In short, it wasn’t the rapey lyrics (“But you’re an animal / Just let me liberate you / And that’s why I’m gon’ take a good girl / I know you want it”) that changed his mind. Neither was it the graphic music video, which was released in two editions — the first starring three scantily clad models cavorting by the fully clothed men singing the song, who treat them not as people, but as pleasing props. The second, which you can’t watch on YouTube without clicking through a sensitive content warning, is the same thing, except all of the women are topless.

But no, none of these things struck the wrong chord with Williams. Watching middle-aged white ladies twerk to his music was what really changed his mind. And he doesn’t blame himself or his collaborators for contributing to a culture of sexism. That’s the rest of America. It’s not him:

And then I realized that there are men who use that same language when taking advantage of a woman, and it doesn’t matter that that’s not my behavior. Or the way I think about things. It just matters how it affects women. And I was like, Got it. I get it. Cool. My mind opened up to what was actually being said in the song and how it could make someone feel. Even though it wasn’t the majority, it didn’t matter. I cared what they were feeling too. I realized that we live in a chauvinist culture in our country. Hadn’t realized that. Didn’t realize that some of my songs catered to that. So that blew my mind.


If it’s mind blowing that treating women like objects contributes to chauvinism, then Williams is in for a few more revelations. Look, maybe Williams has just been too busy cavorting with nameless, topless women to think this all through. But not according to GQ‘s editor-in-chief, who interviewed him for the cover story. “As you’ll see, I don’t have to bring up the Blurred Lines controversy from 2013 … because he does,” writes GQ‘s Will Welch. “Occasionally he slows down to choose his words carefully, but there is never a shadow of hesitation or fear. He thinks about this stuff constantly.”

If his apology for Blurred Lines leaves something to be desired, Williams tries to make up for it with some woke signaling that doesn’t threaten his bottom line. He’s still making money off Blurred Lines, after all. (In 2015, Business Insider reported that he’d made more than $5 million off the hit.)

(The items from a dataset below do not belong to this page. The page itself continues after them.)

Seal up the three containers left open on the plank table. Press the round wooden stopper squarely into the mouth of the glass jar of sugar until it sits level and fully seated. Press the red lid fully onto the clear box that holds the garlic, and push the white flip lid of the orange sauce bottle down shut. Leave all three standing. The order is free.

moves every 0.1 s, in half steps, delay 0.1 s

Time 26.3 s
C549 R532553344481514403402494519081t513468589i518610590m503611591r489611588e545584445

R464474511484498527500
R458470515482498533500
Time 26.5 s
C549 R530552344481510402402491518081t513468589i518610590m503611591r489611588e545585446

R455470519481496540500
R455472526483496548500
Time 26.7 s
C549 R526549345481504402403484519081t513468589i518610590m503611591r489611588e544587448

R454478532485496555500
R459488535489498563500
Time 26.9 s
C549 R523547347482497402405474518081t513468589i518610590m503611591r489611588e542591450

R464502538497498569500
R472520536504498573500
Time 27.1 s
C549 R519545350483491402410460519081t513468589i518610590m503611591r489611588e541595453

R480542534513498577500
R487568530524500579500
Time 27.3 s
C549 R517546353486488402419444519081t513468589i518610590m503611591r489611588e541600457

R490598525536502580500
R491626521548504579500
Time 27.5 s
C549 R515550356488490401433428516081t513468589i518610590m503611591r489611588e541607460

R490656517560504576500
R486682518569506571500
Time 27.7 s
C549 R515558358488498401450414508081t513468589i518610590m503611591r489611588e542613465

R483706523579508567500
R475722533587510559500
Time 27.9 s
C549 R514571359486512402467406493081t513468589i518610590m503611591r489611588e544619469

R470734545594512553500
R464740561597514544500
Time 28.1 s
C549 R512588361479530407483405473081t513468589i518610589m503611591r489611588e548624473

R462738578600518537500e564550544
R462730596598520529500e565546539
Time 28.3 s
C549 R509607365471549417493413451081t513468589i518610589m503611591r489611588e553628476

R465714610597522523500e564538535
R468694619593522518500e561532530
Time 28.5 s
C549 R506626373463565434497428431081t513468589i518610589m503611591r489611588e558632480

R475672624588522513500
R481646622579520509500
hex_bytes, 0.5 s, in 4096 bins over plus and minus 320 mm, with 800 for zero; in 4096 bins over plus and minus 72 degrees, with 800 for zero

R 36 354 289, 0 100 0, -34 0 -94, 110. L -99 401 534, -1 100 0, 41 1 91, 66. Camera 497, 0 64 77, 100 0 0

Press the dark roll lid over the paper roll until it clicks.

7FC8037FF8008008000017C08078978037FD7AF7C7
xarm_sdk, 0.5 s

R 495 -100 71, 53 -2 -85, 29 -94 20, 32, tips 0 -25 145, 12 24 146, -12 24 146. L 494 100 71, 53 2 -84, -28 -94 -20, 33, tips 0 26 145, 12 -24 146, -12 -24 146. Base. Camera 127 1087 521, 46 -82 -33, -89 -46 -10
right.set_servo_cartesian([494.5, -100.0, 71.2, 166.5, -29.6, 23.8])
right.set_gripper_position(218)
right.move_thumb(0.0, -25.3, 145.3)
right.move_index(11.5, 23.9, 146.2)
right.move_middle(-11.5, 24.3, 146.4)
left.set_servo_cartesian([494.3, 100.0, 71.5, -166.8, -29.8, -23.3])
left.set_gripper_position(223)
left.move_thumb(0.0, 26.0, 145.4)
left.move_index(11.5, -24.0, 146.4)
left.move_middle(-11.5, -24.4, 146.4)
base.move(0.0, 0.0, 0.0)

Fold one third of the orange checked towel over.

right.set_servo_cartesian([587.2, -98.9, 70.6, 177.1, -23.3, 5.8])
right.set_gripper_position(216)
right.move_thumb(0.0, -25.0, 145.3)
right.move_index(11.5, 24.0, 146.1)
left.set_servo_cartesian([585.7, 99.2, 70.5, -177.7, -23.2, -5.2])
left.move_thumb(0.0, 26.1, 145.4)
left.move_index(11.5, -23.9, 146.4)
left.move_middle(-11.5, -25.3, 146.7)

So instead, Williams pivots to “abortion rights.” He complains:

“You know, America was ‘created by our Founding Fathers’—not our Founding Mothers or our Founding Mother and Father. Right? So this conversation leads to side effects, like using religion as a weapon to justify [an attack on] women’s reproductive rights. Insane, insane things. And I’m like, What are you afraid of?”


He supports women’s “reproductive rights,” just not their rights to, you know, wear clothes. You know what’s actually sexist though? The Declaration of Independence, he says: “Referring to men, they use the term ‘mankind.’ Well, what about the women?”

The real question about women is one that Williams asks himself in the interview, “Man, what would the world be like if women held all of the highest positions worldwide?” Well, we wouldn’t necessarily have looser abortion laws, as men and women have almost statistically identical views on the issue, with men even displaying slightly more support for legal abortion, according to a recent Pew report.

There is one thing that would certainly change, though. If more women had been in charge, Blurred Lines would never have happened.

Williams is, sadly, not unique in the music industry for producing and composing Blurred Lines. But what does stand out is his endless moralizing. If you’re going to complain about “wrinkly old men who are deciding the fate of women’s reproductive organs and using religious dogma,” maybe you should try not to be a 40-something-year-old dandy who writes songs about consent getting in the way of a good time.